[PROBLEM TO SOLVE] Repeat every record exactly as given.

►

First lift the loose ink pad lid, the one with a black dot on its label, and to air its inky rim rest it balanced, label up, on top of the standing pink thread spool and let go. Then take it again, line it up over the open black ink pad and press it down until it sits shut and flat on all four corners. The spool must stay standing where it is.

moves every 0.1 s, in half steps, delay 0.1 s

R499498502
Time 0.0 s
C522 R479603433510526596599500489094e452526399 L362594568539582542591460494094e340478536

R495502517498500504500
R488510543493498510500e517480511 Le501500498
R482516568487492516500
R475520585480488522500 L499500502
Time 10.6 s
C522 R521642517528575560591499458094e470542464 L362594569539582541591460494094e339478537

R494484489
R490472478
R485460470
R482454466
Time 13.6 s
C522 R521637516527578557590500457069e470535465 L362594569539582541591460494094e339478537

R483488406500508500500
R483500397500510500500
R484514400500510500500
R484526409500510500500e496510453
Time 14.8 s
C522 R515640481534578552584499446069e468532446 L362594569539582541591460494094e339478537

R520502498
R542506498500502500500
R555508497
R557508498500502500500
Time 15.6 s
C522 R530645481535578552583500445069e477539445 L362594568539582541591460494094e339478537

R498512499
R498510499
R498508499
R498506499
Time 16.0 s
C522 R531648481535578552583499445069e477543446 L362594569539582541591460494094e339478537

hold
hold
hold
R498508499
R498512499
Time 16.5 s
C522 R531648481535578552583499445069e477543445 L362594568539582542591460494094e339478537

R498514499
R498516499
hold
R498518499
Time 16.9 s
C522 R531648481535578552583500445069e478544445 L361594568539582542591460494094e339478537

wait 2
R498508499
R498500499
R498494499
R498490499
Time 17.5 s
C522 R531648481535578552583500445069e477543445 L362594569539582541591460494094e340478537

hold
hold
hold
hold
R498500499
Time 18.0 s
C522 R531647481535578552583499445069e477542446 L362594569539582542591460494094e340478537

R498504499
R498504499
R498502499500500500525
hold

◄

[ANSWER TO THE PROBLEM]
First lift the loose ink pad lid, the one with a black dot on its label, and to air its inky rim rest it balanced, label up, on top of the standing pink thread spool and let go. Then take it again, line it up over the open black ink pad and press it down until it sits shut and flat on all four corners. The spool must stay standing where it is.

moves every 0.1 s, in half steps, delay 0.1 s

R499498502
Time 0.0 s
C522 R479603433510526596599500489094e452526399 L362594568539582542591460494094e340478536

R495502517498500504500
R488510543493498510500e517480511 Le501500498
R482516568487492516500
R475520585480488522500 L499500502
Time 10.6 s
C522 R521642517528575560591499458094e470542464 L362594569539582541591460494094e339478537

R494484489
R490472478
R485460470
R482454466
Time 13.6 s
C522 R521637516527578557590500457069e470535465 L362594569539582541591460494094e339478537

R483488406500508500500
R483500397500510500500
R484514400500510500500
R484526409500510500500e496510453
Time 14.8 s
C522 R515640481534578552584499446069e468532446 L362594569539582541591460494094e339478537

R520502498
R542506498500502500500
R555508497
R557508498500502500500
Time 15.6 s
C522 R530645481535578552583500445069e477539445 L362594568539582541591460494094e339478537

R498512499
R498510499
R498508499
R498506499
Time 16.0 s
C522 R531648481535578552583499445069e477543446 L362594569539582541591460494094e339478537

hold
hold
hold
R498508499
R498512499
Time 16.5 s
C522 R531648481535578552583499445069e477543445 L362594568539582542591460494094e339478537

R498514499
R498516499
hold
R498518499
Time 16.9 s
C522 R531648481535578552583500445069e478544445 L361594568539582542591460494094e339478537

wait 2
R498508499
R498500499
R498494499
R498490499
Time 17.5 s
C522 R531648481535578552583500445069e477543445 L362594569539582541591460494094e340478537

hold
hold
hold
hold
R498500499
Time 18.0 s
C522 R531647481535578552583499445069e477542446 L362594569539582542591460494094e340478537

R498504499
R498504499
R498502499500500500525
hold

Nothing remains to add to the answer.